I do see the advantage of getting rid of TextureMapperTiledBackingStore, but I do wonder if the result is slower in the end and maybe more complex. No'am, what is your take on all this?

> In addition, this project is not for only improving (2) and (3) in Qt.
> After that, we apply threaded coordinated graphics to GTK WK1 and WK2.

How do you plan to integrate with their application rendering? Also through an intermediate surface where just the layer composition happens in a separate thread?
Comment 9 Noam Rosenthal 2012-12-18 08:23:31 PST
(In reply to comment #8)
> (In reply to comment #7)
> The heavy lifting of populating the layers happens in the main thread, the main application rendering is happening there, too. Only composing a few layers would happen in the thread. Is that worth it? Especially in terms of OpenGL it means that you have to do swapbuffers twice, once for the FBO rendering in the thread (layer composition) and the as part of the main rendering cycle.

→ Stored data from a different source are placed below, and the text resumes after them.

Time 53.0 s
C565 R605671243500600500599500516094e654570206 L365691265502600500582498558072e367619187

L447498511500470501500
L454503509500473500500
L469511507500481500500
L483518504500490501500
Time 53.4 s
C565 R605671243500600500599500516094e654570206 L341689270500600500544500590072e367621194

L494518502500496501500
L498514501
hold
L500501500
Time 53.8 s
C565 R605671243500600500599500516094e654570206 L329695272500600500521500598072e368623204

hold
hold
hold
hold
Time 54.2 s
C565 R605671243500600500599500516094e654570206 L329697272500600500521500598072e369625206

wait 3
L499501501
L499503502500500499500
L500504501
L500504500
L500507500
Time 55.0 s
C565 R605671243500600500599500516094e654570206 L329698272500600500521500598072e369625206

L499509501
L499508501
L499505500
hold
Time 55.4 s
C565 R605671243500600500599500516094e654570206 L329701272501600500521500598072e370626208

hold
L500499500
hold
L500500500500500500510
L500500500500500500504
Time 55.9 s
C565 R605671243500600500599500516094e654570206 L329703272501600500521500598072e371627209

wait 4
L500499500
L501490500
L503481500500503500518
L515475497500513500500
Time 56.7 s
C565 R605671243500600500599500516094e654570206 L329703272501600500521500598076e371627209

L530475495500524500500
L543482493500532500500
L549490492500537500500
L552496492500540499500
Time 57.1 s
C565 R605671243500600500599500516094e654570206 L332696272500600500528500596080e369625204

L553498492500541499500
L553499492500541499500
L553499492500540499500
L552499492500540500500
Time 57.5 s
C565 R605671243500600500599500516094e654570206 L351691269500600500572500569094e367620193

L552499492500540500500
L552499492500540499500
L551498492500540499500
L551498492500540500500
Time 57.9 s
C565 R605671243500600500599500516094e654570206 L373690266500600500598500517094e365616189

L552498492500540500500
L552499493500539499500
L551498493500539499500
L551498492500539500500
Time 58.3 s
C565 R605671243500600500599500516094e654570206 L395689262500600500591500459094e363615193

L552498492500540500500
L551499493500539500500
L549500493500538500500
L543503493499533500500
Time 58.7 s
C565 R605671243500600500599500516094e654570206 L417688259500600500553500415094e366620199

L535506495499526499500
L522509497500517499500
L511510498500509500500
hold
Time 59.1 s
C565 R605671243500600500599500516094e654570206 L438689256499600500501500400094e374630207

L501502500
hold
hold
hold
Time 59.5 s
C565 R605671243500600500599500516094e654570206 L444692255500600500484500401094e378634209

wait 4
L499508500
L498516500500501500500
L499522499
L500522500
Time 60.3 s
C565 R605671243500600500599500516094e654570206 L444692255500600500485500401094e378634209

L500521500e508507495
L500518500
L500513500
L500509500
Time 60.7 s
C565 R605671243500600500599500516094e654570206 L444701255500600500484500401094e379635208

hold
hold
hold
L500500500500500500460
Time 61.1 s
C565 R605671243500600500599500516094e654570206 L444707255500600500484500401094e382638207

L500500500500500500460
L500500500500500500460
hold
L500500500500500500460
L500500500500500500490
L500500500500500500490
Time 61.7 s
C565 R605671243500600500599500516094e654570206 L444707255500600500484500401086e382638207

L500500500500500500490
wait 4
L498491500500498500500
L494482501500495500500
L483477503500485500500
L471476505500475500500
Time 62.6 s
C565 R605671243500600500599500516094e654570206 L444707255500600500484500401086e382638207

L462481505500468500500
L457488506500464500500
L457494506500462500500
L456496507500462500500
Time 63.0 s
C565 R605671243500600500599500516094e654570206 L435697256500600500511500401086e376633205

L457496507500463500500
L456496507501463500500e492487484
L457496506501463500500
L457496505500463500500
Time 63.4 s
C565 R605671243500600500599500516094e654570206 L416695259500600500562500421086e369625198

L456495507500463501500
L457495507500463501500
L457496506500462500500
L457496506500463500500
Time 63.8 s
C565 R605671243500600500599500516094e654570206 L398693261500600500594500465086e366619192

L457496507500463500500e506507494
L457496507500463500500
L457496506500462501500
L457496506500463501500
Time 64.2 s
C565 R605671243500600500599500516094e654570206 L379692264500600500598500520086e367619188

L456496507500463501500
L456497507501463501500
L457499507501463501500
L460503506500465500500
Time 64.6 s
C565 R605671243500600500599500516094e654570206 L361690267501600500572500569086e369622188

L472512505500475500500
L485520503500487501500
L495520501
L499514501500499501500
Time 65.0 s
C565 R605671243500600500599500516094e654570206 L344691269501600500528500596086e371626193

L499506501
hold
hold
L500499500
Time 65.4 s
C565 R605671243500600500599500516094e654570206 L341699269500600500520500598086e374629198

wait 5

I think later maybe we can do something like paint in the main thread to a QPaintBuffer / cairo_recording_surface, and do the actual painting to the buffer in the compositor thread.
But I agree that right now in the Qt context we don't really offload too much to the compositor thread. also I'm not sure if in order to achieve this background painting we have to put 

> I do see the advantage of getting rid of TextureMapperTiledBackingStore, but I do wonder if the result is slower in the end and maybe more complex. No'am, what is your take on all this?
> 
From what I understood this project's goal is more about GTK, and making the compositor work in GTK the same way it does in Chromium, and as a byproduct the code would be more maintainable for Qt as well.
If this project was just for code maintainability I would rather avoid this refactor.
Comment 10 Dongseong Hwang 2012-12-18 19:03:17 PST
(In reply to comment #8)
> Why is that? WebKit trunk does not support Qt 4.8 and instead requires Qt 5.0.

Oops, you are right :)

> > As I read your comment, it is obvious that we need to use something like RunLoop to run AC on the rendering thread.
> > This plan would not create (4) option. This plan improve (2) and (3) option.
> > 
> > In the (2) option, we will composite content into a imageBuffer on the rendering thread using TextureMapperImagebuffer, and QWidget will paint the result into a given QPainter.
> > 
> > In the (3) option, we will composite content into a texture on the rendering thread usint TextureMapperGL, and QGraphicsView  will paint the result texture into QGLWidget's surface.
> 
> While I agree that this would work I'm not really sure what the benefit of that is, apart from code sharing.
> 
> The heavy lifting of populating the layers happens in the main thread, the main application rendering is happening there, too. Only composing a few layers would happen in the thread. Is that worth it? Especially in terms of OpenGL it means that you have to do swapbuffers twice, once for the FBO rendering in the thread (layer composition) and the as part of the main rendering cycle.

nits: we don't need swapbuffers twice. Rendering thread does not need swapbuffer. Rendering thread just draw into FBO.

> And just to make it clear: I am indeed very interested in making (2) and (3) easier to maintain, provided we don't regress in performance.

> > Although we need some effort to refactor, we can actually offer minimal support to (2) and (3) after that.
> 
> I do see the advantage of getting rid of TextureMapperTiledBackingStore, but I do wonder if the result is slower in the end and maybe more complex. No'am, what is your take on all this?
> 

I'm sure it is easier to maintain (2) and (3) after refactoring.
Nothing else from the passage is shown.